High specificity generally characterizes mycorrhizal association in rare lady’s slipper orchids, genus Cypripedium. Mol Ecol

Department of Integrative Biology, University of California, 3060 Valley Life Sciences Building, #3140, Berkeley, California 94720, USA.
Molecular Ecology (Impact Factor: 6.49). 03/2005; 14(2):613-26. DOI: 10.1111/j.1365-294X.2005.02424.x
Source: PubMed


Lady's slipper orchids (Cypripedium spp.) are rare terrestrial plants that grow throughout the temperate Northern Hemisphere. Like all orchids, they require mycorrhizal fungi for germination and seedling nutrition. The nutritional relationships of adult Cypripedium mycorrhizae are unclear; however, Cypripedium distribution may be limited by mycorrhizal specificity, whether this specificity occurs only during the seedling stage or carries on into adulthood. We attempted to identify the primary mycorrhizal symbionts for 100 Cypripedium plants, and successfully did so with two Cypripedium calceolus, 10 Cypripedium californicum, six Cypripedium candidum, 16 Cypripedium fasciculatum, two Cypripedium guttatum, 12 Cypripedium montanum, and 11 Cypripedium parviflorum plants from a total of 44 populations in Europe and North America, yielding fungal nuclear large subunit and mitochondrial large subunit sequence and RFLP (restriction fragment length polymorphism) data for 59 plants.

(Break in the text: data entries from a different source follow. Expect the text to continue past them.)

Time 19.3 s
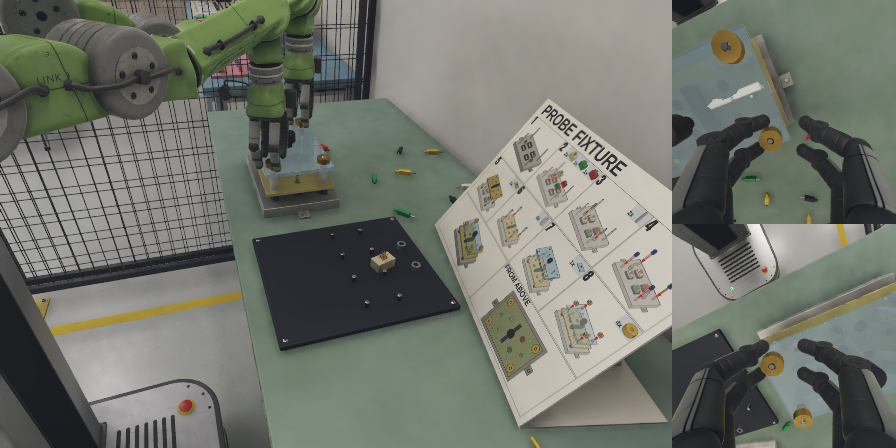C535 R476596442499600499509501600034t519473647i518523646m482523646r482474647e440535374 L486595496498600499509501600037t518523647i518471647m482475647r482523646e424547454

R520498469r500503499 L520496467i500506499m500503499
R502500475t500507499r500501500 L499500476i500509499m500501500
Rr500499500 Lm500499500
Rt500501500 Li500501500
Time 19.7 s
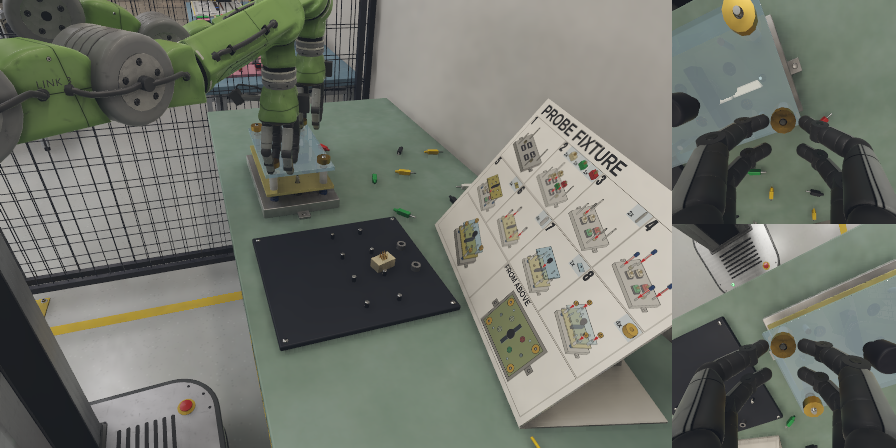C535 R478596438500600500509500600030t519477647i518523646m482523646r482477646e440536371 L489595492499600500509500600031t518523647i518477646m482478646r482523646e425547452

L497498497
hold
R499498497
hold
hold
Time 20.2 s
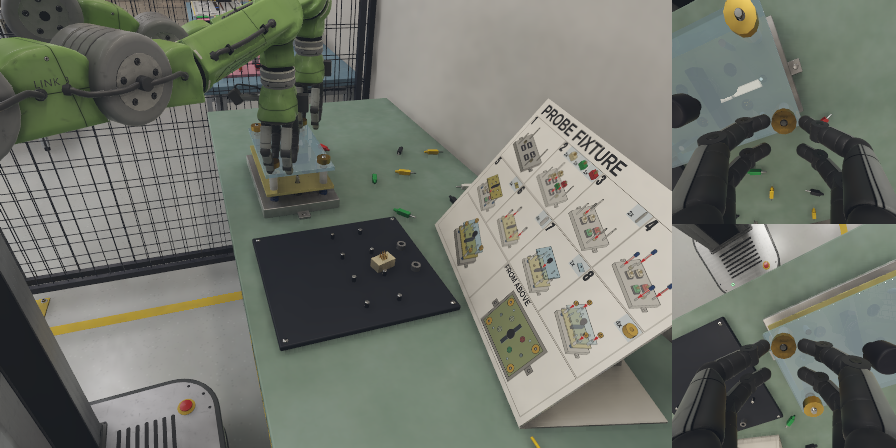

Because orchid mycorrhizal fungi are typically observed without fruiting structures, we assessed fungal identity through direct PCR (polymerase chain reaction) amplification of fungal genes from mycorrhizally colonized root tissue. Phylogenetic analysis revealed that the great majority of Cypripedium mycorrhizal fungi are members of narrow clades within the fungal family Tulasnellaceae. Rarely occurring root endophytes include members of the Sebacinaceae, Ceratobasidiaceae, and the ascomycetous genus, Phialophora. C. californicum was the only orchid species with apparently low specificity, as it associated with tulasnelloid, ceratobasidioid, and sebacinoid fungi in roughly equal proportion. Our results add support to the growing literature showing that high specificity is not limited to nonphotosynthetic plants, but also occurs in photosynthetic ones.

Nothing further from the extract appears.